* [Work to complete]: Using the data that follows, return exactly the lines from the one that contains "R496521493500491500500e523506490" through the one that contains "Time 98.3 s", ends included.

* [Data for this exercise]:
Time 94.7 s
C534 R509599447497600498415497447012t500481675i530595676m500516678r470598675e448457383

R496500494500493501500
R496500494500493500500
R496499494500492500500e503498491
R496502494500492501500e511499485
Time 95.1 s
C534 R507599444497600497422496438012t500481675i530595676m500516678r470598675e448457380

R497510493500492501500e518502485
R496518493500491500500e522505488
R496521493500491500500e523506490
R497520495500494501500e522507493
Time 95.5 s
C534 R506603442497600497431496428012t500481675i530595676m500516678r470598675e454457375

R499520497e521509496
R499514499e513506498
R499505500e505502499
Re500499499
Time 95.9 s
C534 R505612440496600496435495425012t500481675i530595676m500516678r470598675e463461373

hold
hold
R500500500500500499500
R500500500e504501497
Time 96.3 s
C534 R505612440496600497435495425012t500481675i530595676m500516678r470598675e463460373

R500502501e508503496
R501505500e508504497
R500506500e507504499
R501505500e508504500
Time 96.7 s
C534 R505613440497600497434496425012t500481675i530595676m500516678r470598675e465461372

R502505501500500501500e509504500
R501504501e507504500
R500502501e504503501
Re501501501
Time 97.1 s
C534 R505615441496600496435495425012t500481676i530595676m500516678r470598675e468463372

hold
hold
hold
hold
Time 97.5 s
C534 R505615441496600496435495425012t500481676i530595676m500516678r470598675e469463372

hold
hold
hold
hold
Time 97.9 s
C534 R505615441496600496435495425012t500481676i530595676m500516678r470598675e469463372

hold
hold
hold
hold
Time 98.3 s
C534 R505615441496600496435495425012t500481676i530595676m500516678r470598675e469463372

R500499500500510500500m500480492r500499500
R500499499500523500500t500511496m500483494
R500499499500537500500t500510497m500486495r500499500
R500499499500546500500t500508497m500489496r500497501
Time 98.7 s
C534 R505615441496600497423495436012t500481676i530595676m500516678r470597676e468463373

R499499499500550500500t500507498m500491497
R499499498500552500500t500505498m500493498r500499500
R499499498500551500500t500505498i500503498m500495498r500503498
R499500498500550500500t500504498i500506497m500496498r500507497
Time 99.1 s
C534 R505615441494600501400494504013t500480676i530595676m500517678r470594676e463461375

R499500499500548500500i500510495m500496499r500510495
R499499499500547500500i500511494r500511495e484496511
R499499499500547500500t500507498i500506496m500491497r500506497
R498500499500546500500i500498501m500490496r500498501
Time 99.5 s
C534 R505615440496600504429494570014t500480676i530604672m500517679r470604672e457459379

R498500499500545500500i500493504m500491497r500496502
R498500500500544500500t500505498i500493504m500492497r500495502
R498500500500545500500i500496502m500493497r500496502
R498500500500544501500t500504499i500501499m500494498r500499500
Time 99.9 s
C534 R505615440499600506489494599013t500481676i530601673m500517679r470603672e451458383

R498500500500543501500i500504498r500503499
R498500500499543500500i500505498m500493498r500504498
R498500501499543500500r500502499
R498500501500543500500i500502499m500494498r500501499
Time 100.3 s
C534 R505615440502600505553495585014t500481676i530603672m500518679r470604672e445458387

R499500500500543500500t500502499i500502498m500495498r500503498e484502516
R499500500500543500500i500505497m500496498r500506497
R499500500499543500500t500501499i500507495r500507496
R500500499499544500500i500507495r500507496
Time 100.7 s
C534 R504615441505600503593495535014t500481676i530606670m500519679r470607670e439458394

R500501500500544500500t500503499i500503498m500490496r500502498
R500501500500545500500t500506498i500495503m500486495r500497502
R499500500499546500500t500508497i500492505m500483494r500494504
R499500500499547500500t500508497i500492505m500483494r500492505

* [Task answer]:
R496521493500491500500e523506490
R497520495500494501500e522507493
Time 95.5 s
C534 R506603442497600497431496428012t500481675i530595676m500516678r470598675e454457375

R499520497e521509496
R499514499e513506498
R499505500e505502499
Re500499499
Time 95.9 s
C534 R505612440496600496435495425012t500481675i530595676m500516678r470598675e463461373

hold
hold
R500500500500500499500
R500500500e504501497
Time 96.3 s
C534 R505612440496600497435495425012t500481675i530595676m500516678r470598675e463460373

R500502501e508503496
R501505500e508504497
R500506500e507504499
R501505500e508504500
Time 96.7 s
C534 R505613440497600497434496425012t500481675i530595676m500516678r470598675e465461372

R502505501500500501500e509504500
R501504501e507504500
R500502501e504503501
Re501501501
Time 97.1 s
C534 R505615441496600496435495425012t500481676i530595676m500516678r470598675e468463372

hold
hold
hold
hold
Time 97.5 s
C534 R505615441496600496435495425012t500481676i530595676m500516678r470598675e469463372

hold
hold
hold
hold
Time 97.9 s
C534 R505615441496600496435495425012t500481676i530595676m500516678r470598675e469463372

hold
hold
hold
hold
Time 98.3 s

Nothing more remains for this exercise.